Но страхи снова оказались беспричинными: за весь день так и не случилось ничего из ряда вон выходящего.
Как и на следующий день, и через день. Самое главное, лорд Тилар не говорил ничего неодобрительного! Рена потихоньку начала успокаиваться. Одновременно она пыталась разгадать, чем же так занят ее отец. Видимо, политические интриги, в которые отец впутался на балу, требовали столько внимания, что он забыл о своем первоначальном намерении: устроить выгодный брак для дочери. Это было на него похоже. Все, что имело отношение к дочери и ее будущему (или отсутствию такового) стояло для лорда Тилара на десятом месте по сравнению с его личными амбициями. И в данный момент это Рену вполне устраивало.
Чем больше отец занят собой, тем меньше он будет думать о ней.
Робкое счастье Рены омрачалось только тем, что Лоррин до сих пор не оправился от болезни и так ни разу и не заглянул к ней. Обычно он обязательно забегал к ней в сад хотя бы раз в день, а иногда и чаще, если хотел взять ее с собой на прогулку. Рабыни говорили ей, что он так и не выходил из своих комнат с самого праздника. Впрочем, ничто не указывало на то, что его болезнь серьезнее, чем казалось: видимо, он просто выложился сильнее, чем думали поначалу.
Рена, конечно, ужасно беспокоилась бы из-за брата, если бы думала, что он серьезно болен. А так она просто скучала по нему — не только потому, что искренне любила брата, но еще и потому, что девушке было не с кем побеседовать. С рабынями как следует не поговоришь, а Лоррин был единственным, кто не обращался с ней так, будто у нее ума не больше, чем у ребенка. Если не считать Мире.
Даже мать разговаривала с Реной так, будто всегда была так же рассеянна и озабочена, как в последние несколько дней.
И все же странно, что Лоррин так долго болеет. Прежде приступы головной боли проходили у него на следующий день. Бродя по саду, Рена с тревогой посматривала в сторону окон брата. Что он с собой сделал? Быть может, мать именно поэтому так волнуется и скрывает свою озабоченность притворной веселостью?
На третий день Рена легла спать в тревоге. Она несколько раз посылала к Лоррину узнать, что с ним, но брат каждый раз просил передать, что он просто немного болен и со временем — все будет в порядке. Со временем? Сколько же времени это должно занять? Девушка так беспокоилась о брате, что даже забыла о собственных горестях.
Но на утро четвертого дня ее спокойствию пришел конец. Прибыло послание от лорда Тилара.

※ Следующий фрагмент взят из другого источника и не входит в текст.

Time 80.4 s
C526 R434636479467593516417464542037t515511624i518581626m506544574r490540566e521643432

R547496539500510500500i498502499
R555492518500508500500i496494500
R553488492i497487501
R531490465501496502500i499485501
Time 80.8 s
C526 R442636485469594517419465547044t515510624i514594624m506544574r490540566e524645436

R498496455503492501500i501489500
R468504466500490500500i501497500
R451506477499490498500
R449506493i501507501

Его доставили вместе с завтраком. Под тарелку была засунута аккуратно сложенная записка, написанная изящным, безупречным почерком. Лорд Тилар никогда ничего не сообщал лично, если этого можно было избежать. Девушка взяла записку и развернула ее, готовясь к худшему.

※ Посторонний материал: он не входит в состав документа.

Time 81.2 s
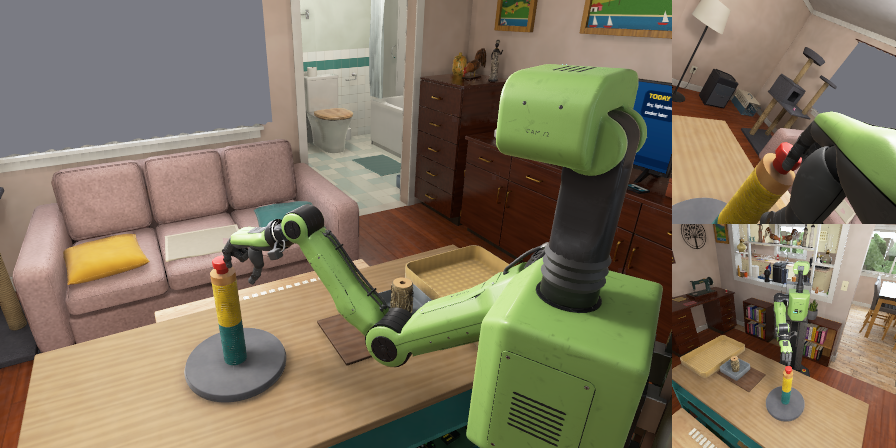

«Тебе надлежит явиться в будуар леди Виридины в час Небесного Жаворонка, дабы обсудить довольно важное дело». Всего-то навсего; но этого хватило, чтобы призрачное спокойствие Рены вмиг улетучилось.
Девушка уставилась на записку. Рука ее слегка дрожала. Рена аккуратно опустила записку на стол. Есть сразу расхотелось. Обсудить? Это вряд ли. Доказательством тому — записка, написанная собственноручно отцом и снабженная оттиском его личной печати. Нет, лорд Тилар желает ей что-то приказать. А матери, которая подчиняется его воле так же покорно, как любая из рабынь, поручено передать Рене его приказ. А это означает, что приказ будет неприятный. Лорд Тилар всегда поручал разбираться с неприятными семейными делами жене. Он полагал, что поддерживать мир в семье — ее обязанность, даже если этот мир нарушают именно его собственные распоряжения.